A Quick 999 To Detox the Mind
Still early into the New Year, there is still much talk about detoxing the body, with very little said about ridding the mind of toxins, though I read a brilliant piece on the subject a week or so ago.
In the meantime, I got on with life, if you will, coping with day to day stresses of living in a major city—transportation strikes, road works, crowds all over the place, temperamental weather and so on–and took on some of the tips, until one afternoon after dealing with an intense family matter, I found myself in a toxic state that had risen overnight, seemingly.
It was more than a black cloud hanging over my head; it had shrouded me.
Anyhow, certainly, the situation hadn’t risen overnight. Such situations, if you will, rarely do. But with my head pounding intensely, I somehow knew that a painkiller would not do the trick, nor would the usual nap. The night before, I hadn’t slept much at all, for over thinking.
It was too late to refrain from caffeine, as in the lovely piece mentioned above, and with a major dental surgery coming up the next day, I needed a panacea and I needed it fast, so here is what I did:
1) Wrote it all down, sort of a dump, if you will, but I kept trying to edit and censor my thoughts.
2) Thus, I called a trusted friend who would tell me the truth and not necessarily what I wanted to hear. Note it wasn’t a rant or a finger pointing phone call but a call for a fresh perspective, even if I didn’t agree with it.
Though I felt better for the call, I couldn’t stop my mind from nattering and my head from hurting, so here is the biggie:
3) I decided to shut off my computer, my Ipad, the mobile data on my phone and avoid the Internet for 24-hours. Making this decision brought a kind of sweeping relief!
Having done without all of my devices during a three-day retreat last year, I knew the benefits of letting them go.
4) I climbed into bed in the middle of the day, against the advice of many experts, and tried to settle my mind for a sleep. Of course, the nattering and needling refuse to subside.
5) So here is where my imagination came in to replace the chatter. First I counted backwards from 10 to 1. I have no idea why but it worked to focus the mind. After I got through this for a number of times, I allowed myself to think constructively about the matter.
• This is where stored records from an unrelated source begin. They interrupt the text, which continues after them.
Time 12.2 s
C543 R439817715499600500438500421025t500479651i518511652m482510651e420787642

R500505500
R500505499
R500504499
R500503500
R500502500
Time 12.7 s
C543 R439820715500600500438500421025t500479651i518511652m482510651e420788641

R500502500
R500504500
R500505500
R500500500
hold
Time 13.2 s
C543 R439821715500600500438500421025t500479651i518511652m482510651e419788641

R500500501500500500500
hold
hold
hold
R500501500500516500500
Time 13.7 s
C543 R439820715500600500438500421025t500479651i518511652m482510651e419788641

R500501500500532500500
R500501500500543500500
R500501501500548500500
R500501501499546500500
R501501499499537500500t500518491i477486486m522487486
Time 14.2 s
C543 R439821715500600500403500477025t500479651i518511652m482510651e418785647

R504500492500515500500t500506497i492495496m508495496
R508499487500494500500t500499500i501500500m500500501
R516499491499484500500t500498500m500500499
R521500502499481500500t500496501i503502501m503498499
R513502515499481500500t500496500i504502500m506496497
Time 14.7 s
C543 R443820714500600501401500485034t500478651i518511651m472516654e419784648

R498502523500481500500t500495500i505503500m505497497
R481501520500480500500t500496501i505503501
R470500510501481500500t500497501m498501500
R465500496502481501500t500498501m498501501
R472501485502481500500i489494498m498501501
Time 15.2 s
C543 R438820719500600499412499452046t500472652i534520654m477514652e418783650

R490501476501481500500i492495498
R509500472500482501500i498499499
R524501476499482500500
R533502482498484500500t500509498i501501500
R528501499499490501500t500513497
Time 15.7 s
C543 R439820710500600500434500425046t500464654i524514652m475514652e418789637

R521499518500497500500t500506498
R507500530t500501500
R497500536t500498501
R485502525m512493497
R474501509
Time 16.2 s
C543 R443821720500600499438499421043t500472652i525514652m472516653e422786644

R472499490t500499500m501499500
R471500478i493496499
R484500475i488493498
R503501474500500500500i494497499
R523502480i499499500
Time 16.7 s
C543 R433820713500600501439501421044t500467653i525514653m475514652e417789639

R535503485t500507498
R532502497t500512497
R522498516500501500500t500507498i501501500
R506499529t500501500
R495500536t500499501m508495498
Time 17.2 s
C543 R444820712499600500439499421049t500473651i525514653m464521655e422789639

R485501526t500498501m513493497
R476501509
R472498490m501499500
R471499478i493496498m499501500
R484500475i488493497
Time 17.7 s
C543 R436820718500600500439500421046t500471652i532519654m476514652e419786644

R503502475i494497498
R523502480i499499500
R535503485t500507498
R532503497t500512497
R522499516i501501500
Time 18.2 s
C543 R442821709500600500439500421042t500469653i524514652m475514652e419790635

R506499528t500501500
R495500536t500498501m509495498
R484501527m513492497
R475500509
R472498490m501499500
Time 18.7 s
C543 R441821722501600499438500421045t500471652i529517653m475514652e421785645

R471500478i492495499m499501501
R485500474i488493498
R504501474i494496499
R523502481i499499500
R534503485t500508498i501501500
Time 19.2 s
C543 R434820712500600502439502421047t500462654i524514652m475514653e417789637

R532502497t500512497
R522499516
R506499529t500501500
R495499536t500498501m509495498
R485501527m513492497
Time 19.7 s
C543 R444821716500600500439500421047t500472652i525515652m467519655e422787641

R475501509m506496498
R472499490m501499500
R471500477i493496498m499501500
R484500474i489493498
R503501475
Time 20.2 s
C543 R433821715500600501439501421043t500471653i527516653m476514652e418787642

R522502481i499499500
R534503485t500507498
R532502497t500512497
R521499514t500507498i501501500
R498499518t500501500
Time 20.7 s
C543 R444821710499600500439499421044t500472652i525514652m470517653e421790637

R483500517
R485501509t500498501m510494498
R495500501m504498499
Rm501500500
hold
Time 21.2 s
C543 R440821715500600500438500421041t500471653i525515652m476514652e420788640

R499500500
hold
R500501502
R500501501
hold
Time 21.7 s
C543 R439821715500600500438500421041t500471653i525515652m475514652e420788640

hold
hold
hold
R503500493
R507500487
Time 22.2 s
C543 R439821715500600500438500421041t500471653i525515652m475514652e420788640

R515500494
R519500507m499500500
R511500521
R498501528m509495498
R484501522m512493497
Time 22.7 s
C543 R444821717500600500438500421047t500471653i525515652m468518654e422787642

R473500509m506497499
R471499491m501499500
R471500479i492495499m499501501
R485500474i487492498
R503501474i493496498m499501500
Which bits had solvable, practical solutions? I flagged them and committed to working on them later.
6) The rest, I let it go, if you will. That wasn’t easy I might add, as like many people, I subconsciously try to control the outcome of dilemmas. But the sooner I realised in the heat of the moment that being controlling was futile in this instance, and in most, the sooner I drifted off to sleep.
That night, I continued with the moratorium on the Internet and after a few breathing exercising, I went off to sleep for a good night’s rest.
The next morning, I woke up ready for the surgery and as we drove through the financial district of London, aka the City, I quietly admired it. There, mind detoxed. But make no mistake about it; a short-term detox such as this acted more like a plaster than it did anything else.
It was not the panacea I had hoped for but let’s face it any body part can use a band-aid when bruised. The mind is no exception.